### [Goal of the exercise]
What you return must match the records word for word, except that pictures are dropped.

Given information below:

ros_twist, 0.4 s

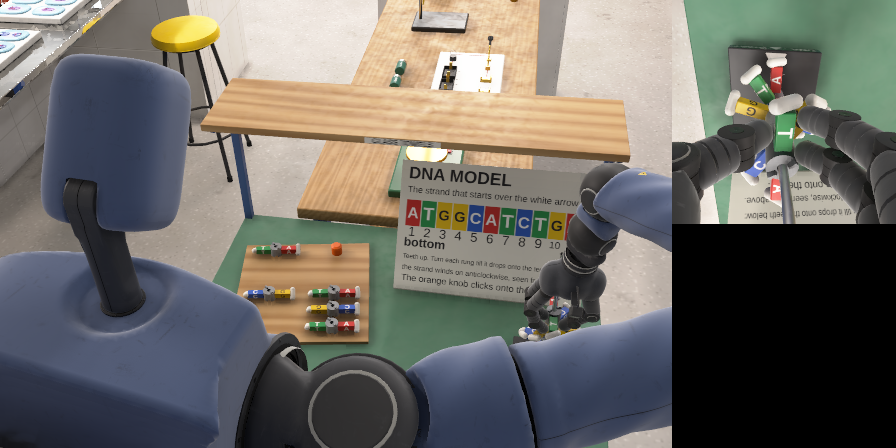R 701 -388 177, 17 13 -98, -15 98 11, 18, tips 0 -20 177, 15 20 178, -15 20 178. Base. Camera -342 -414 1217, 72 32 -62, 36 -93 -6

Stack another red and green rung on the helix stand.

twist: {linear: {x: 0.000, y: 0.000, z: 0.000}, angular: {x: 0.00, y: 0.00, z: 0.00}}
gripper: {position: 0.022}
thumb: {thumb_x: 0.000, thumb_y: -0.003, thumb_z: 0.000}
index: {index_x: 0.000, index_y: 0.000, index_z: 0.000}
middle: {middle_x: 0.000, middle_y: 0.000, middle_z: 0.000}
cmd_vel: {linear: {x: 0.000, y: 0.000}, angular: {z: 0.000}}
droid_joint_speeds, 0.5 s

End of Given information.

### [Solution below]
ros_twist, 0.4 s

R 701 -388 177, 17 13 -98, -15 98 11, 18, tips 0 -20 177, 15 20 178, -15 20 178. Base. Camera -342 -414 1217, 72 32 -62, 36 -93 -6

Stack another red and green rung on the helix stand.

twist: {linear: {x: 0.000, y: 0.000, z: 0.000}, angular: {x: 0.00, y: 0.00, z: 0.00}}
gripper: {position: 0.022}
thumb: {thumb_x: 0.000, thumb_y: -0.003, thumb_z: 0.000}
index: {index_x: 0.000, index_y: 0.000, index_z: 0.000}
middle: {middle_x: 0.000, middle_y: 0.000, middle_z: 0.000}
cmd_vel: {linear: {x: 0.000, y: 0.000}, angular: {z: 0.000}}
droid_joint_speeds, 0.5 s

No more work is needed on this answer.